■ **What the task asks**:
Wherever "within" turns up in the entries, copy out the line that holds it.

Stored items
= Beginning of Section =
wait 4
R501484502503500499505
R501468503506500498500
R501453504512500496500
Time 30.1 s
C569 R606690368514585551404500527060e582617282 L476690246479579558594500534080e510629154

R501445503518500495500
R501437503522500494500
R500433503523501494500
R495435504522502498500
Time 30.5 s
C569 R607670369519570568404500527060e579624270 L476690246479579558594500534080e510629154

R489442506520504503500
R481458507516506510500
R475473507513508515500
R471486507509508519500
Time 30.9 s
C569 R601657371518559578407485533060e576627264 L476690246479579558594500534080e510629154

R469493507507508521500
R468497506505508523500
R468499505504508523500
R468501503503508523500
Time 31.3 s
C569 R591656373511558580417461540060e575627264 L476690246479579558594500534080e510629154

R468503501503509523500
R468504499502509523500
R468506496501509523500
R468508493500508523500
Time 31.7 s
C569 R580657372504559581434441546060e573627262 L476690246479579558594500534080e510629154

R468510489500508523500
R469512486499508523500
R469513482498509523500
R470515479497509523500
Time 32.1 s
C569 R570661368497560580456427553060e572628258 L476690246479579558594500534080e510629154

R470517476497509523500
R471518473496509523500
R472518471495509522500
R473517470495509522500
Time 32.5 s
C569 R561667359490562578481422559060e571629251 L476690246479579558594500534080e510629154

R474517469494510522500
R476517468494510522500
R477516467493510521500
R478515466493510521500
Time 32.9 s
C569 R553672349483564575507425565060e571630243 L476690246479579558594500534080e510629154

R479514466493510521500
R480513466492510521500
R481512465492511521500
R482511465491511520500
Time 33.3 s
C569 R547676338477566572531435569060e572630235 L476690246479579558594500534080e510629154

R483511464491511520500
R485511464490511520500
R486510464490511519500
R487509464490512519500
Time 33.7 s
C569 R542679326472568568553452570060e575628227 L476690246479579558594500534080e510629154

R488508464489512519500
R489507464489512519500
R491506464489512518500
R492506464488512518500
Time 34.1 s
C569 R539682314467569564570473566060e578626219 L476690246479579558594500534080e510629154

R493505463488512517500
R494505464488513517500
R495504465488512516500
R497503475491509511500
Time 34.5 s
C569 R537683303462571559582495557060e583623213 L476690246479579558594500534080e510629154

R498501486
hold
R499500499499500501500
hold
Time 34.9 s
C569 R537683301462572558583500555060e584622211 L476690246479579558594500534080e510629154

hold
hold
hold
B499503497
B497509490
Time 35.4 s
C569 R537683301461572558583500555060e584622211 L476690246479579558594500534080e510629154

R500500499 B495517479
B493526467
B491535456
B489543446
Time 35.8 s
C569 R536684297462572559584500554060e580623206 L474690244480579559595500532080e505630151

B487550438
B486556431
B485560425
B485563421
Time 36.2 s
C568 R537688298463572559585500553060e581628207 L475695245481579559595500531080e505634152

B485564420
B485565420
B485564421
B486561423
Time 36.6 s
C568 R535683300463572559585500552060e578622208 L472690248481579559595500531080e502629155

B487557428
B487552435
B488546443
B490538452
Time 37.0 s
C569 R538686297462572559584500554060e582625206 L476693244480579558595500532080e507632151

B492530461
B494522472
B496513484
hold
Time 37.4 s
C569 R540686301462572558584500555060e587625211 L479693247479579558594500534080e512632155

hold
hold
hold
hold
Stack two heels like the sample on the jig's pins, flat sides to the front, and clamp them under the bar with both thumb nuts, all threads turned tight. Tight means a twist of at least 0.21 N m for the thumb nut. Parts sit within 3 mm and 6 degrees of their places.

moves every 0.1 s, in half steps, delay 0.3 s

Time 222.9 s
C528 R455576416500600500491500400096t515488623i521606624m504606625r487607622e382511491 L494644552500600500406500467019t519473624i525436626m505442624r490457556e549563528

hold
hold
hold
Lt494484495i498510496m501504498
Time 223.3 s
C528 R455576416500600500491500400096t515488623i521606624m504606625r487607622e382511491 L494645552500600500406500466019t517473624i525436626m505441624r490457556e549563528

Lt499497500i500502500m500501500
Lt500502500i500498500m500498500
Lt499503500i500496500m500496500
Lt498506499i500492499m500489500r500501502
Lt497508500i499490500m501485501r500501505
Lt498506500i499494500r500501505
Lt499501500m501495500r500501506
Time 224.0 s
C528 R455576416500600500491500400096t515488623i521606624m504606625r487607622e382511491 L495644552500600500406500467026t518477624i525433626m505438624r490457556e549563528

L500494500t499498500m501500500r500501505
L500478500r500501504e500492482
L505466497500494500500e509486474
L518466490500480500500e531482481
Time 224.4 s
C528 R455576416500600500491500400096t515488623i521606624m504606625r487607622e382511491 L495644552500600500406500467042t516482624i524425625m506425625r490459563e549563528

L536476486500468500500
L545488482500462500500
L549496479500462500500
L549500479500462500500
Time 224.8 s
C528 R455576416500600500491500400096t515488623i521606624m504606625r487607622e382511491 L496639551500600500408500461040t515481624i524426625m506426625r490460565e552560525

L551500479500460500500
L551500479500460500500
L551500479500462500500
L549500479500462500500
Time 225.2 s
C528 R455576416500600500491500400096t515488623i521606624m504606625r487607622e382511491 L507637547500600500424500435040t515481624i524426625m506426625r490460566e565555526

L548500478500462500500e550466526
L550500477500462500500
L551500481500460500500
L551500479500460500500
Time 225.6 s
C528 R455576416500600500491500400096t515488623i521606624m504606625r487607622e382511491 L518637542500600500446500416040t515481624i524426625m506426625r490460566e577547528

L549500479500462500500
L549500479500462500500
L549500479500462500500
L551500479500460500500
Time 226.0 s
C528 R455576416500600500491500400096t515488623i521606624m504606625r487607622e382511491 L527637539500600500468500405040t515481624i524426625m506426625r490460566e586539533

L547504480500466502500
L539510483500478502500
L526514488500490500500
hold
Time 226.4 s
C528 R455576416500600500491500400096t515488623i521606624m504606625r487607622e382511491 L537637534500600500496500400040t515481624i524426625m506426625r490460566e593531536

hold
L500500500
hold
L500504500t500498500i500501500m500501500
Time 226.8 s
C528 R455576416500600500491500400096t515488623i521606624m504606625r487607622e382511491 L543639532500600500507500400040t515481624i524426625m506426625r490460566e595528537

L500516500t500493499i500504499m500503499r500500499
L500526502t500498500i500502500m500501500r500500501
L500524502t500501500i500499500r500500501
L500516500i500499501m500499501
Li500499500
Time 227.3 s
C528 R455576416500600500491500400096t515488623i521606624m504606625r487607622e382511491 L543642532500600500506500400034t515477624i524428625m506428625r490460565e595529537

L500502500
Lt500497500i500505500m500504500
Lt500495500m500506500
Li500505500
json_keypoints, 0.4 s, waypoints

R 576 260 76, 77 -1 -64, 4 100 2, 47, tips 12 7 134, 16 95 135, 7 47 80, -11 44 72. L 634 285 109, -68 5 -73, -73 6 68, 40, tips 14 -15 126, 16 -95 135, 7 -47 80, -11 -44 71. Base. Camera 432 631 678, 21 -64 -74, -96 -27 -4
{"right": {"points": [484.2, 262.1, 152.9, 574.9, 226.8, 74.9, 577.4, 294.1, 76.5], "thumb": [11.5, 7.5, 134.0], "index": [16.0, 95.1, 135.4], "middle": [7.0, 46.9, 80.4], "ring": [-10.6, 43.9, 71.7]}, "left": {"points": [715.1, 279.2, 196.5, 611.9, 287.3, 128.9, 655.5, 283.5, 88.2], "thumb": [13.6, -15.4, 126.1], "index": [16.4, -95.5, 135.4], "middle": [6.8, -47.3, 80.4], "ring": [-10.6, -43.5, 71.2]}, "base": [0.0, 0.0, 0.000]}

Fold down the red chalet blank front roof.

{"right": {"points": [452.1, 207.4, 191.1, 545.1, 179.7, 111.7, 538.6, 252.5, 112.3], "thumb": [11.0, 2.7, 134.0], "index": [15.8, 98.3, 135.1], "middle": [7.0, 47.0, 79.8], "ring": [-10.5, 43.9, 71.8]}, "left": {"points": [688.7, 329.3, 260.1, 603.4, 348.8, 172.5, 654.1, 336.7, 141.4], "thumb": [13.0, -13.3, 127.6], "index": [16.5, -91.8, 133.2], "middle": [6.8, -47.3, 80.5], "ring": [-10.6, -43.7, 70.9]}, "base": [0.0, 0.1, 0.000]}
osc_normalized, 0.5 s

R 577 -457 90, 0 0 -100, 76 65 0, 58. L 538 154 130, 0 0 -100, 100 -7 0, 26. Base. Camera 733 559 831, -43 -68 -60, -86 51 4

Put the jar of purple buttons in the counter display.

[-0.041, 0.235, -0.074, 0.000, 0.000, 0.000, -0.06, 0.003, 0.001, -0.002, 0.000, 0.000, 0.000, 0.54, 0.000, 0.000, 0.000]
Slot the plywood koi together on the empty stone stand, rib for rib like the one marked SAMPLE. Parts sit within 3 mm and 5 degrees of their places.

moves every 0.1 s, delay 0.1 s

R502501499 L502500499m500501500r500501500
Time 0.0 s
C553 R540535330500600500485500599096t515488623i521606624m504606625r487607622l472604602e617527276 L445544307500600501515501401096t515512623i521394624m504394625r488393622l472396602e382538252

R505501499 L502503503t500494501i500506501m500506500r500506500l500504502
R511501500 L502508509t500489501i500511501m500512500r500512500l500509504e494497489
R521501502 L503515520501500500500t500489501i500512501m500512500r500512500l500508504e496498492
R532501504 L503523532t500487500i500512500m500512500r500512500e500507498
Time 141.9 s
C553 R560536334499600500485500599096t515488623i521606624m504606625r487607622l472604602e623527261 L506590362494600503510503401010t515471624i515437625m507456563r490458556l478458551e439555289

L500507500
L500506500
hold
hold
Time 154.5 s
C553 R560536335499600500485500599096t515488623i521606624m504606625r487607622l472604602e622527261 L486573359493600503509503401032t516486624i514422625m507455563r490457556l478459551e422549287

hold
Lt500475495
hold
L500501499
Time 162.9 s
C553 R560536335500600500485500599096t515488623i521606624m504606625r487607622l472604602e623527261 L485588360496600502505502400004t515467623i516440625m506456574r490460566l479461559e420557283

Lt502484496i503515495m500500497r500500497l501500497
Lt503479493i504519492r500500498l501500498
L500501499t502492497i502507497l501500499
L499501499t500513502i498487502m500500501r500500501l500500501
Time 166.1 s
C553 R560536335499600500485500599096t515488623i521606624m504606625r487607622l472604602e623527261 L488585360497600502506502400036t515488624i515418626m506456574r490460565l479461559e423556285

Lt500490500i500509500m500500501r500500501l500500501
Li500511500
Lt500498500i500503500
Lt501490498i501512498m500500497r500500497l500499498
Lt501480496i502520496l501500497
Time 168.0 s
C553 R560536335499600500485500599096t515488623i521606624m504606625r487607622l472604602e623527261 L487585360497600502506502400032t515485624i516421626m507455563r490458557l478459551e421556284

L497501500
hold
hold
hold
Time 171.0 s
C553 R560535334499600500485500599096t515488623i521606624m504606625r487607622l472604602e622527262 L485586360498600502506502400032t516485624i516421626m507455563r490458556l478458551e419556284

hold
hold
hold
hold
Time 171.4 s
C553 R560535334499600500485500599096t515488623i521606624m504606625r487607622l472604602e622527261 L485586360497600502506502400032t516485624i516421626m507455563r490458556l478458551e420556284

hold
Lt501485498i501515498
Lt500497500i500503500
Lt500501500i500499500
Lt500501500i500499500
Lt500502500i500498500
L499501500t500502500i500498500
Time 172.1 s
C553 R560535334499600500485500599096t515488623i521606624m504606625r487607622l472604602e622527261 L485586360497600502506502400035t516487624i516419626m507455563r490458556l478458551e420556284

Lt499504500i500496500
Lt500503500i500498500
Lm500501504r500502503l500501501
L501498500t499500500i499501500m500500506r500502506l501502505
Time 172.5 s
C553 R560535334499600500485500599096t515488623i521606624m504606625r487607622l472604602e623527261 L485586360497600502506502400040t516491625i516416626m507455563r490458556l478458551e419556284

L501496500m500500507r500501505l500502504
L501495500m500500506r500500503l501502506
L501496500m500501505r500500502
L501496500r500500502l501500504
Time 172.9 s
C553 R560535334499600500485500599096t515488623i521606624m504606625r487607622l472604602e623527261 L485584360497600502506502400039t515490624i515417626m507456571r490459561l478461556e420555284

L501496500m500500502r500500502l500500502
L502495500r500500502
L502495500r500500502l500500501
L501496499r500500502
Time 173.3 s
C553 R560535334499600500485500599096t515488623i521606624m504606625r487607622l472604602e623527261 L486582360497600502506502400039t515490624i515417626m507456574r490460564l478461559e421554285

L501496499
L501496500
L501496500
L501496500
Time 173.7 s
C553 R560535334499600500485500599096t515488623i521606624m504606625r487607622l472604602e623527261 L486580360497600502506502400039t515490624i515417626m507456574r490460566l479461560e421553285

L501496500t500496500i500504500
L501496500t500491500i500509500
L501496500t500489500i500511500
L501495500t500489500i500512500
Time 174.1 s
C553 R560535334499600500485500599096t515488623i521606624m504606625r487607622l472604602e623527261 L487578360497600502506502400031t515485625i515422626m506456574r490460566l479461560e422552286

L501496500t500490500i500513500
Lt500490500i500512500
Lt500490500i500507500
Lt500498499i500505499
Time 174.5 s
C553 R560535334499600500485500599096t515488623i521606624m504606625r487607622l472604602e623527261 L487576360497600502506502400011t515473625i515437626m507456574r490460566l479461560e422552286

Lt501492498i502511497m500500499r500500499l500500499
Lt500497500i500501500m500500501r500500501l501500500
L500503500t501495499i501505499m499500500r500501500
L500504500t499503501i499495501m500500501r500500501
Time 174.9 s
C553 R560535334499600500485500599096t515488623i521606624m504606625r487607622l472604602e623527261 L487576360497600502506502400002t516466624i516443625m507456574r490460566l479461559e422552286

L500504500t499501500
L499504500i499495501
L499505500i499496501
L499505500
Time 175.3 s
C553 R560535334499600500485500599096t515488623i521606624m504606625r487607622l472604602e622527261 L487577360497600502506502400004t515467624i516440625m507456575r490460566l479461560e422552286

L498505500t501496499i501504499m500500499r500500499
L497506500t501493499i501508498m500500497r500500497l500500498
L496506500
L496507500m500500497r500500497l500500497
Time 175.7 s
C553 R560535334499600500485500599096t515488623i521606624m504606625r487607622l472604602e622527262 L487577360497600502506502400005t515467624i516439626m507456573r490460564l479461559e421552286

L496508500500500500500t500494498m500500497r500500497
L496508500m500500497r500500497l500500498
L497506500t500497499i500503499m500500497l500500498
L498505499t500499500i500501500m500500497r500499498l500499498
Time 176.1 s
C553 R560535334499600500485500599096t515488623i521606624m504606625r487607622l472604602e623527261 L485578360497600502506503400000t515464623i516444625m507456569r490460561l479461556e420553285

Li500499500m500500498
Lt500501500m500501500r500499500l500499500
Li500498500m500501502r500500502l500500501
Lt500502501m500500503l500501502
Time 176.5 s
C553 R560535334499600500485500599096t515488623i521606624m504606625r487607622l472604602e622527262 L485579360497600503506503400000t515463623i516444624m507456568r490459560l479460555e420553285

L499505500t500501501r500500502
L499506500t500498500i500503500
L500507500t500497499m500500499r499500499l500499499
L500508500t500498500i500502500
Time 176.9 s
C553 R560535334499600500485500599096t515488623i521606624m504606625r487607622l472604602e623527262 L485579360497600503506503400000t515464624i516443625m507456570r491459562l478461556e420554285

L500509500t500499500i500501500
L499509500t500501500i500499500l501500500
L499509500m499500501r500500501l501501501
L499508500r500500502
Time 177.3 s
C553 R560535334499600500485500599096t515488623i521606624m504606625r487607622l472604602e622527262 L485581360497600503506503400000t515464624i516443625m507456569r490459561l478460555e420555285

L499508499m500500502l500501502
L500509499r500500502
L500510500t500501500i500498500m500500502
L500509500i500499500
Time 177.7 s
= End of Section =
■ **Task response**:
Stack two heels like the sample on the jig's pins, flat sides to the front, and clamp them under the bar with both thumb nuts, all threads turned tight. Tight means a twist of at least 0.21 N m for the thumb nut. Parts sit within 3 mm and 6 degrees of their places.
Slot the plywood koi together on the empty stone stand, rib for rib like the one marked SAMPLE. Parts sit within 3 mm and 5 degrees of their places.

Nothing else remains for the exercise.